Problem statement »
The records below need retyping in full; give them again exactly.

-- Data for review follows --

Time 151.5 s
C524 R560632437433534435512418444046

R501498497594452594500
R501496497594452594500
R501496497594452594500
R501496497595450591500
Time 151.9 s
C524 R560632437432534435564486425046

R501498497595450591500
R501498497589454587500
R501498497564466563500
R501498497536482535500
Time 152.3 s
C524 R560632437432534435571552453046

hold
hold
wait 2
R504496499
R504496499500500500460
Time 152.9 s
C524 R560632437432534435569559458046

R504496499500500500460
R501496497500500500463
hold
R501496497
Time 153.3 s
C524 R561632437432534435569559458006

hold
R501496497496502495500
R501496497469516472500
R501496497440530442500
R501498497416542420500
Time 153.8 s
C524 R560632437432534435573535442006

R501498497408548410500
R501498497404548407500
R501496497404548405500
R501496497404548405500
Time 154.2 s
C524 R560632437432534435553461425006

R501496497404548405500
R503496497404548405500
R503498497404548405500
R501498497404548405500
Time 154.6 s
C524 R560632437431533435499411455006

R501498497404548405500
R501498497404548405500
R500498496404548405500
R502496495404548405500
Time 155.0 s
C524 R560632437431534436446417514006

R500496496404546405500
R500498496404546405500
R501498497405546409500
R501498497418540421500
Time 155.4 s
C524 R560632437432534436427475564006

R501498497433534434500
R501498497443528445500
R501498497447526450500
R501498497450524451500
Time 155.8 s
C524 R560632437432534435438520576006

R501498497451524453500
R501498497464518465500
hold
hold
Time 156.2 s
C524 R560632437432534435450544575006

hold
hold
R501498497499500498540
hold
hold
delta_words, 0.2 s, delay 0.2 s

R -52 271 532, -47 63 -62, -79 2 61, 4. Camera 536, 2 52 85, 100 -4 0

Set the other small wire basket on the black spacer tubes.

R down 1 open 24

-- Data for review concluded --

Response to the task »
Time 151.5 s
C524 R560632437433534435512418444046

R501498497594452594500
R501496497594452594500
R501496497594452594500
R501496497595450591500
Time 151.9 s
C524 R560632437432534435564486425046

R501498497595450591500
R501498497589454587500
R501498497564466563500
R501498497536482535500
Time 152.3 s
C524 R560632437432534435571552453046

hold
hold
wait 2
R504496499
R504496499500500500460
Time 152.9 s
C524 R560632437432534435569559458046

R504496499500500500460
R501496497500500500463
hold
R501496497
Time 153.3 s
C524 R561632437432534435569559458006

hold
R501496497496502495500
R501496497469516472500
R501496497440530442500
R501498497416542420500
Time 153.8 s
C524 R560632437432534435573535442006

R501498497408548410500
R501498497404548407500
R501496497404548405500
R501496497404548405500
Time 154.2 s
C524 R560632437432534435553461425006

R501496497404548405500
R503496497404548405500
R503498497404548405500
R501498497404548405500
Time 154.6 s
C524 R560632437431533435499411455006

R501498497404548405500
R501498497404548405500
R500498496404548405500
R502496495404548405500
Time 155.0 s
C524 R560632437431534436446417514006

R500496496404546405500
R500498496404546405500
R501498497405546409500
R501498497418540421500
Time 155.4 s
C524 R560632437432534436427475564006

R501498497433534434500
R501498497443528445500
R501498497447526450500
R501498497450524451500
Time 155.8 s
C524 R560632437432534435438520576006

R501498497451524453500
R501498497464518465500
hold
hold
Time 156.2 s
C524 R560632437432534435450544575006

hold
hold
R501498497499500498540
hold
hold
delta_words, 0.2 s, delay 0.2 s

R -52 271 532, -47 63 -62, -79 2 61, 4. Camera 536, 2 52 85, 100 -4 0

Set the other small wire basket on the black spacer tubes.

R down 1 open 24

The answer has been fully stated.